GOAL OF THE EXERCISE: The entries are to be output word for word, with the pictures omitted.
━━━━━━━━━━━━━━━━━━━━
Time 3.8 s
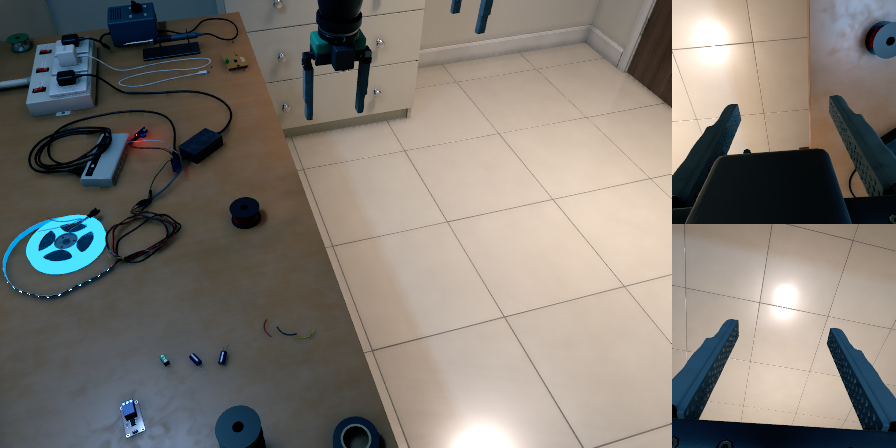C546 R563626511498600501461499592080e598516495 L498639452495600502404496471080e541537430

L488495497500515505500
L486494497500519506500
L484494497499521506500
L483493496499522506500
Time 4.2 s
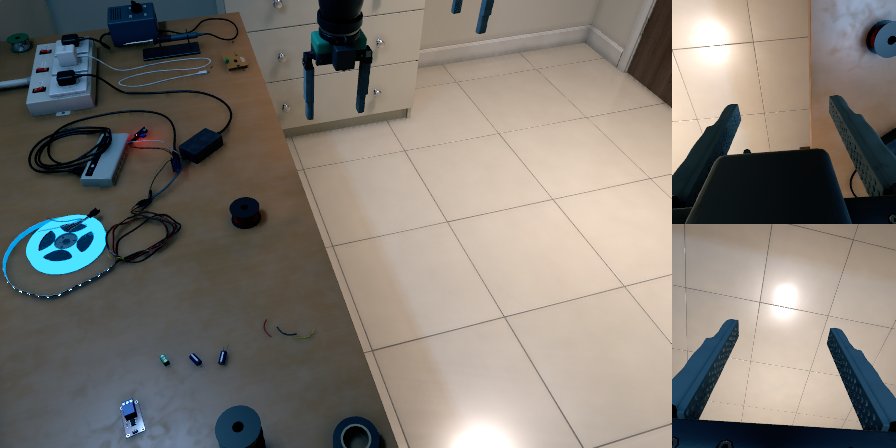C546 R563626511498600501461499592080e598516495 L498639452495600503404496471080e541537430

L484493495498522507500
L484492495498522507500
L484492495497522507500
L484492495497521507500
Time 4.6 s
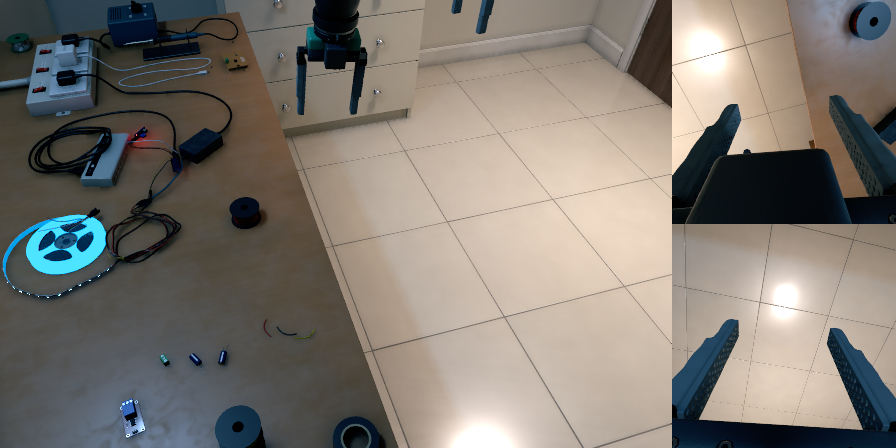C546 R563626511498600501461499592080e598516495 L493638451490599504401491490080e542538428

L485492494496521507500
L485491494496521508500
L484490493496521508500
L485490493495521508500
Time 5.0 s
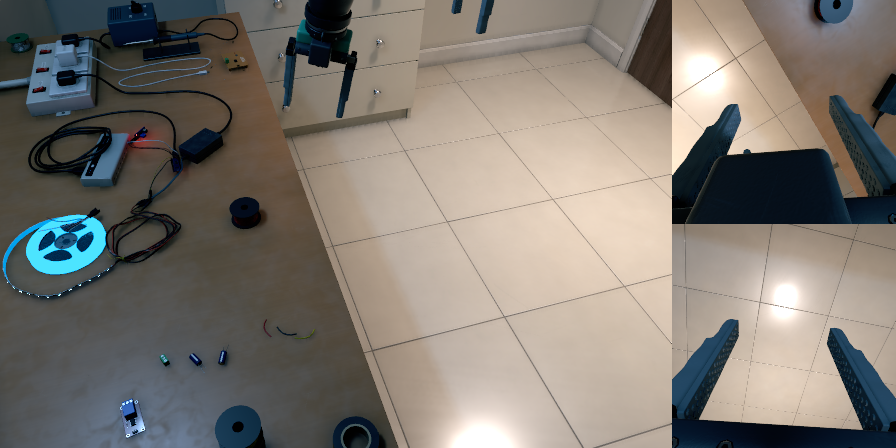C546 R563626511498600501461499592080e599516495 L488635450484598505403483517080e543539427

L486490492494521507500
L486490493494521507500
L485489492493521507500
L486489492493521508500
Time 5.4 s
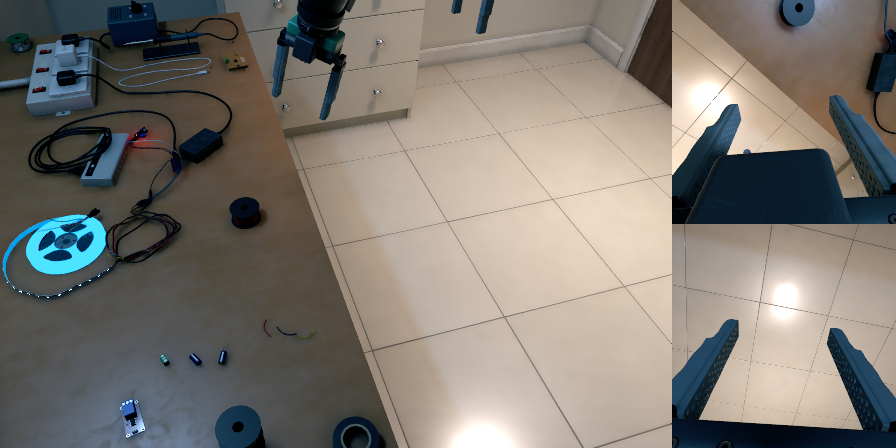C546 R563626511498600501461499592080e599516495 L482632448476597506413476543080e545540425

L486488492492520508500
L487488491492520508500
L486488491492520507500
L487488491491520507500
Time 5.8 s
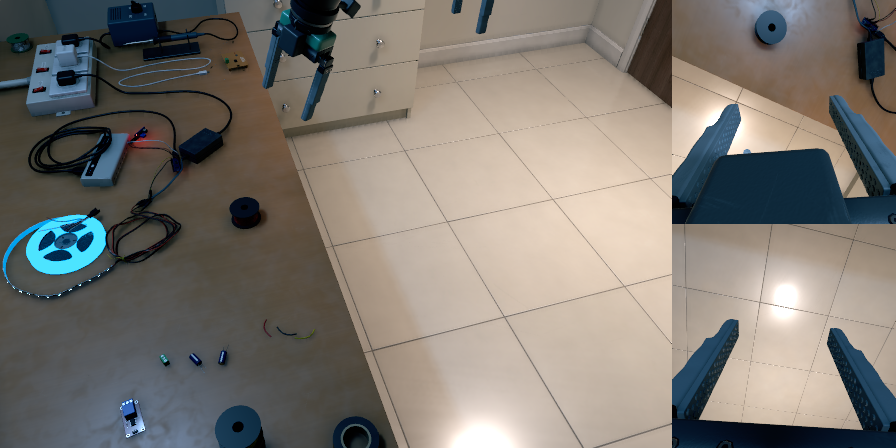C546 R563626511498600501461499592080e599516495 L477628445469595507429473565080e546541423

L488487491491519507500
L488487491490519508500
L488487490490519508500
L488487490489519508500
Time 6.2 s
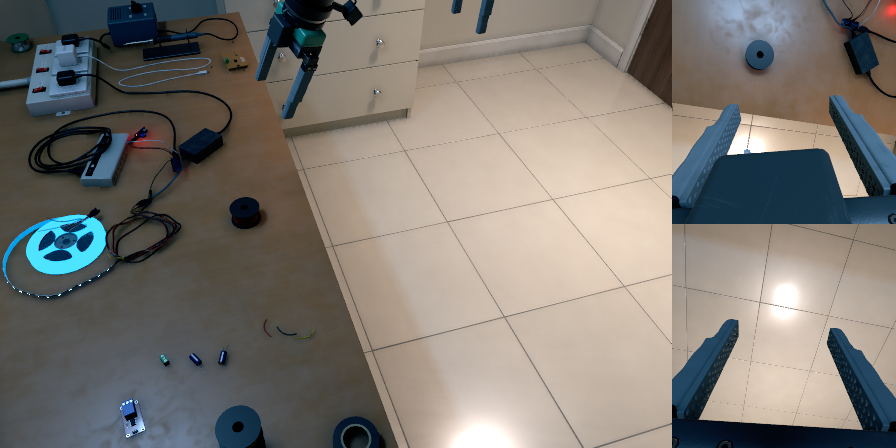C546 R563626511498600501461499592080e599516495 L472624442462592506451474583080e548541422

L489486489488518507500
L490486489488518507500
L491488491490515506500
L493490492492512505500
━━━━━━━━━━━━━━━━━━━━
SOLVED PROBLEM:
Time 3.8 s
C546 R563626511498600501461499592080e598516495 L498639452495600502404496471080e541537430

L488495497500515505500
L486494497500519506500
L484494497499521506500
L483493496499522506500
Time 4.2 s
C546 R563626511498600501461499592080e598516495 L498639452495600503404496471080e541537430

L484493495498522507500
L484492495498522507500
L484492495497522507500
L484492495497521507500
Time 4.6 s
C546 R563626511498600501461499592080e598516495 L493638451490599504401491490080e542538428

L485492494496521507500
L485491494496521508500
L484490493496521508500
L485490493495521508500
Time 5.0 s
C546 R563626511498600501461499592080e599516495 L488635450484598505403483517080e543539427

L486490492494521507500
L486490493494521507500
L485489492493521507500
L486489492493521508500
Time 5.4 s
C546 R563626511498600501461499592080e599516495 L482632448476597506413476543080e545540425

L486488492492520508500
L487488491492520508500
L486488491492520507500
L487488491491520507500
Time 5.8 s
C546 R563626511498600501461499592080e599516495 L477628445469595507429473565080e546541423

L488487491491519507500
L488487491490519508500
L488487490490519508500
L488487490489519508500
Time 6.2 s
C546 R563626511498600501461499592080e599516495 L472624442462592506451474583080e548541422

L489486489488518507500
L490486489488518507500
L491488491490515506500
L493490492492512505500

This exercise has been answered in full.